NO WRITER ATTRIBUTED

Secondary school athletes do not get preferred treatment when they visit the College as prospective freshmen, David D. Henry, associate director of Admissions, said yesterday.

Henry made this statement in reply to a letter published in yesterday's CRIMSON. The letter's author, a junior, charged that football players applying for admission to the Class of '1959 receive a more hospitable welcome in Cambridge than he received back in 1952.

Henry asserted, however, that all prospective freshmen who make pre-arranged visits to the College are accorded comparable hospitality.
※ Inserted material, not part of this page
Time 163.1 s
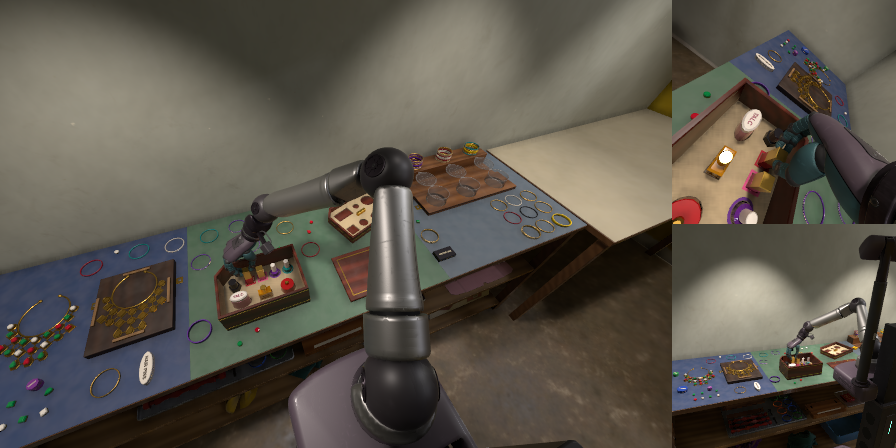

Their tours are conducted by members of the Undergraduate Schools Committee--a group of College students that works with the Admissions Office--and are geared to the candidate's personal interest, whether this be football or engineering, he said.

Thus one candidate may have an interview with the freshman football coach, and another with a professor of Applied Science, Henry explained.

But all prospective freshmen on official tours, regardless of their specific interests, receive free meals in the College dining halls while they are in Cambridge, Henry continued.

Referring to the letter writer's complaint of inferior hospitality when he was a secondary school senior, Henry explained that at that time the Admissions Office was understaffed and had no group like the Undergraduate Schools Committee to conduct tours of the College. He cited a copy of the student's original correspondence with the Admissions Office, however, to show that his request for an interview was answered promptly and affirmatively.